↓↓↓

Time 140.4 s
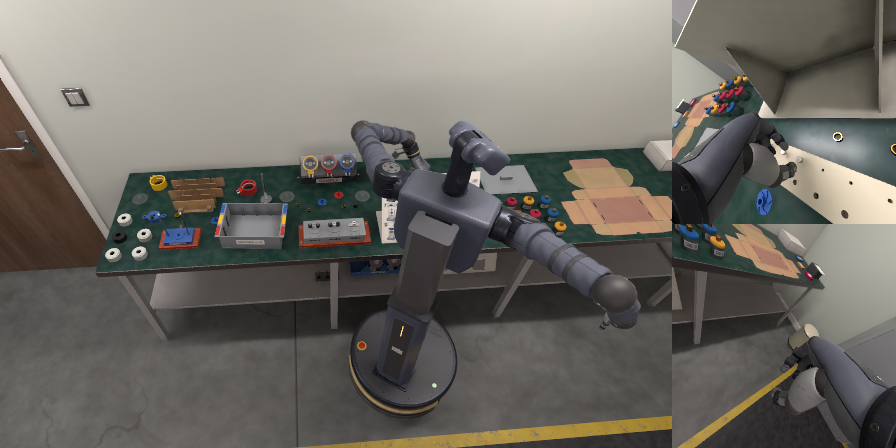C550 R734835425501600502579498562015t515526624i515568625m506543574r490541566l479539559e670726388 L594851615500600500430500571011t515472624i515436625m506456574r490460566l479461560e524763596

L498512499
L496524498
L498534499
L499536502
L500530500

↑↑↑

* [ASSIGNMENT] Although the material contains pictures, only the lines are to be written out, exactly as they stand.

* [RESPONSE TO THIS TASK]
Time 140.4 s
C550 R734835425501600502579498562015t515526624i515568625m506543574r490541566l479539559e670726388 L594851615500600500430500571011t515472624i515436625m506456574r490460566l479461560e524763596

L498512499
L496524498
L498534499
L499536502
L500530500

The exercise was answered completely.